Writes Héctor Soldi, president of the Board of Directors of the Humboldt Institute for Marine and Aquaculture Research
In 1968, ecologist Garrett Hardin published an epochal essay: The Tragedy of the Commons. Its approach is as simple as it is disturbing: when a resource belongs to everyone, but no one regulates it, it ends up being destroyed by excessive use. What was a warning about overpopulation and the limits of the planet has become a current metaphor for many current problems, from climate change to, yes, artisanal fishing in Peru.
The principle is clear: if everyone seeks to extract the maximum individual benefit from a shared resource, the collective result is collapse. That is exactly what we are seeing today in the Peruvian sea.
During the last decades, the artisanal and smaller-scale fleet has grown uncontrollably. In 1960 there were about 3,600 boats; In 2018 there were already 19,600, and today it is estimated that they exceed 23,000, despite the fact that it is prohibited to build new warehouses. This expansion, documented by studies such as Growing in Poverty (Santiago de la Puente, Daniel Pauly and others), shows a paradox: a few shipowners concentrate the profits, while the majority of fishermen become poorer and face increasingly frequent crises, such as the recent one involving the giant squid.
The problem is not only the number of boats, but the loss of the true meaning of artisanal fishing. The one who inherited the respect for the sea and the prudence of those who fish thinking about tomorrow.
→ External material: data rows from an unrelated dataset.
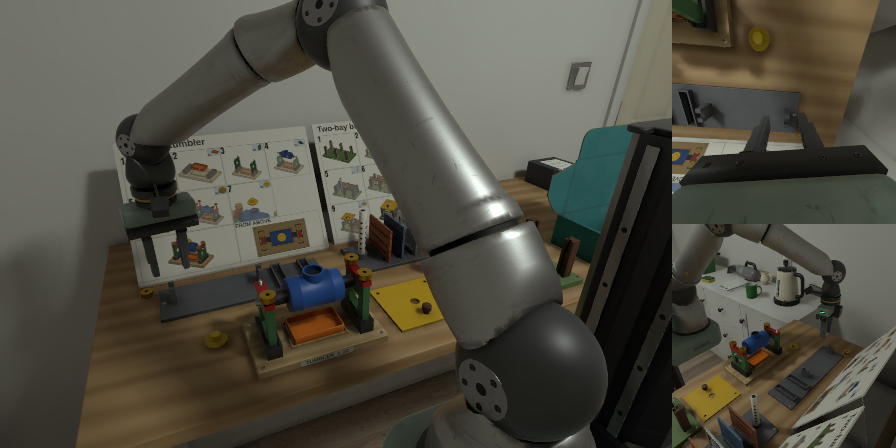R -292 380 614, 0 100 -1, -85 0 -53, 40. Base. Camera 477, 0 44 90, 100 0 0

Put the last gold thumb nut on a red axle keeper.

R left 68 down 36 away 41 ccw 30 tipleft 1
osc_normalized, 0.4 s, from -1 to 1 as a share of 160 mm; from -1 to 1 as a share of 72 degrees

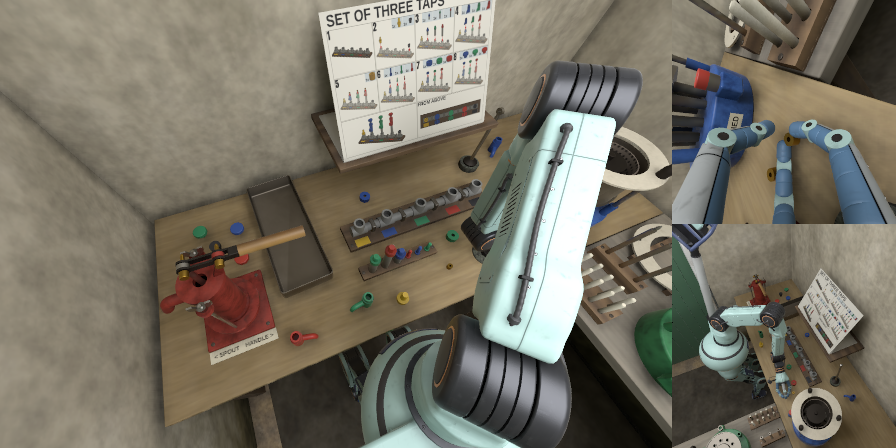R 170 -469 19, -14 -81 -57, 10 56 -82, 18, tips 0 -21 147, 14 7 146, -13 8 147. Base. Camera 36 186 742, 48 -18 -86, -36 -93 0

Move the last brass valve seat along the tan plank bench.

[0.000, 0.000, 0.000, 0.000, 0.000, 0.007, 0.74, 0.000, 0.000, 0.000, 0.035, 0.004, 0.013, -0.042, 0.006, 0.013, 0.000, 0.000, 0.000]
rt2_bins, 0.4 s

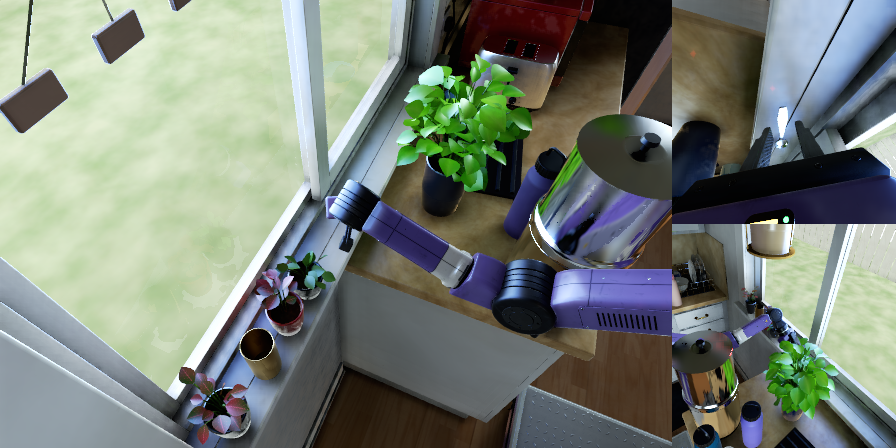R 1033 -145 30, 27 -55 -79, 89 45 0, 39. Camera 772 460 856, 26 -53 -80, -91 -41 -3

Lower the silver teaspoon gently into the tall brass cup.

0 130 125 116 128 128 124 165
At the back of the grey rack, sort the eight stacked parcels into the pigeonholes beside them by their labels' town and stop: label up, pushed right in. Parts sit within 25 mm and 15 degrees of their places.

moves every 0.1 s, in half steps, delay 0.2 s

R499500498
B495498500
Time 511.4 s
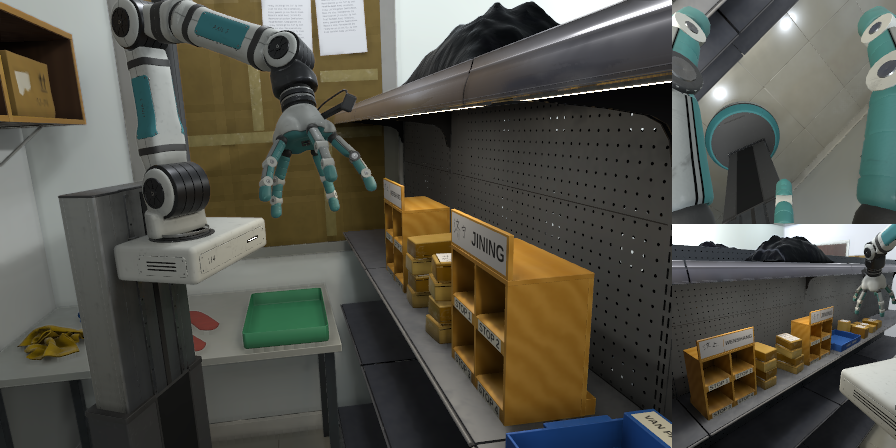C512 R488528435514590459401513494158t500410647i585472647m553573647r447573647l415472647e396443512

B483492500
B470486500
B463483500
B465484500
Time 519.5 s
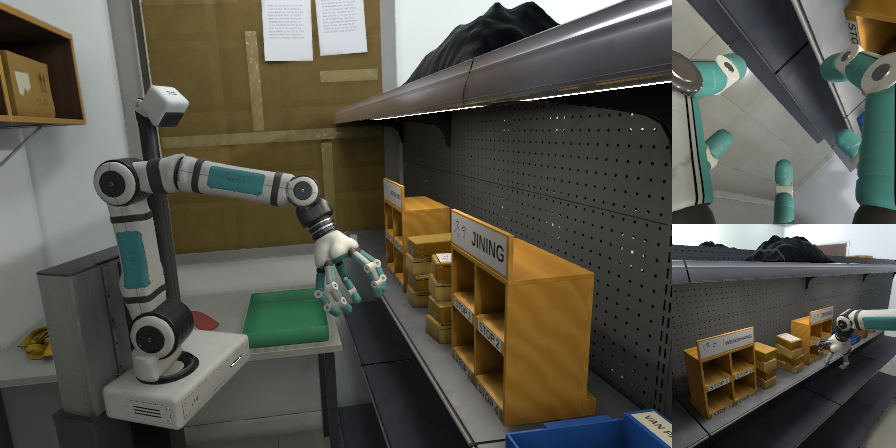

Today, many vessels that call themselves artisanal operate at long distances, with high autonomy, outside the spirit of the law, but seeking to maintain privileges and political protection.
Added to this is dangerous pressure from certain sectors that seek to reopen formalization processes for thousands of illegally built vessels. It is the same logic of “everyone gets in” that we have already seen in informal mining. A new “fishing REINFO” would be another blow to order, sustainability and the fishermen who did comply with the law.
The solution goes through three complementary paths. First, firm regulation that curbs fleet expansion and requires satellite control and individual licenses. Second, strengthen inspection: there is no point in prohibiting if illegal shipyards continue producing ships every week. And third, redefine what we mean by “artisanal fishing”, creating an intermediate category that reflects the reality of smaller-scale vessels without distorting the essence of traditional fishing.
We are facing a “tragedy of the commons” in real time. If we do not act, the excess fleet will lead to increasingly serious environmental, social and economic crises. What is at stake is not just the squid or the mahi mahi: it is the future of the sea and thousands of families that depend on it.